39. En outre, elles peuvent également maintenir le zonage autour d'une installation de transfert défini sur le territoire des nouveaux adhérents et, éventuellement, rattacher cette zone à une zone de même nature définie sur le territoire du groupement de rattachement.
40. Enfin, ces délibérations peuvent porter sur le dispositif de lissage des taux (principe de mise en œuvre et définition du périmètre).
41. En tout état de cause, une délibération adoptée entre le 15 octobre et le 15 janvier par le groupement de communes de rattachement ne peut avoir pour objet de créer, sur le territoire des nouveaux adhérents, un nouveau zonage ne respectant pas les périmètres communaux ou de modifier le zonage infracommunal ou supracommunal préexistant.
42. De même, le report de délibération ne peut être utilisé, par le groupement de communes de rattachement, soit pour instituer un zonage sur son ancien périmètre, soit pour modifier son zonage existant antérieurement au rattachement des nouveaux membres.
1. Maintien du zonage défini sur le territoire des nouveaux adhérents
43. Le maintien d'un zonage préexistant défini sur le périmètre des nouveaux adhérents n'est pas subordonné à l'existence d'une délibération de zonage de même nature prise par le groupement de communes de rattachement et applicable sur son périmètre préalablement au rattachement des nouveaux membres.
44. Par ailleurs, les zones définies sur le périmètre des nouveaux adhérents préalablement à leur rattachement peuvent être rattachées aux zones de même nature du groupement de communes, si ce dernier prend une délibération en ce sens.
45. En outre, le groupement peut prendre une délibération pour définir les zones sur lesquelles un lissage des taux de TEOM peut être appliqué.

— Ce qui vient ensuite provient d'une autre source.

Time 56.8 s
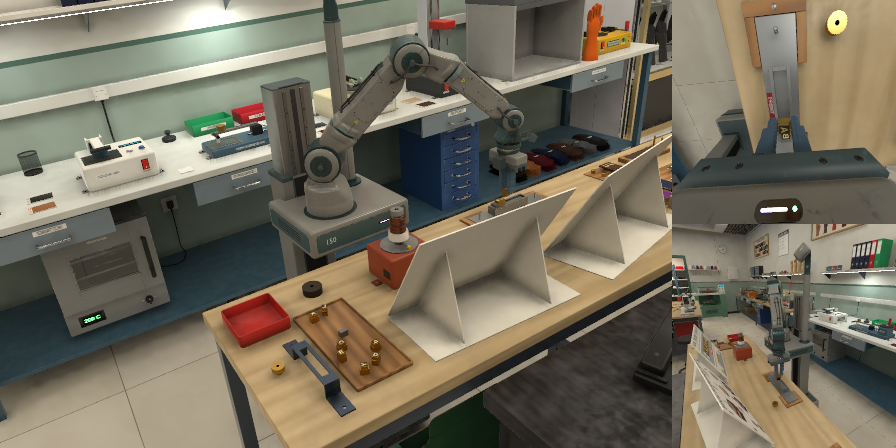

Exemple 1 : En novembre 2006, un EPCI, ayant un taux unique de TEOM sur son périmètre, accueille une commune sur le territoire de laquelle deux zones A et B avaient été définies par le conseil municipal en 2004 pour proportionner le montant de la taxe à l'importance du service rendu.
L'EPCI pourra prendre une délibération jusqu'au 15 janvier 2007 pour maintenir le zonage préexistant défini sur le territoire de la commune rattachée alors même que l'EPCI n'avait pas défini de zonage sur son territoire préalablement au rattachement de la commune, dès lors que ce zonage est déterminé en vue de proportionner le montant de la taxe à l'importance du service rendu.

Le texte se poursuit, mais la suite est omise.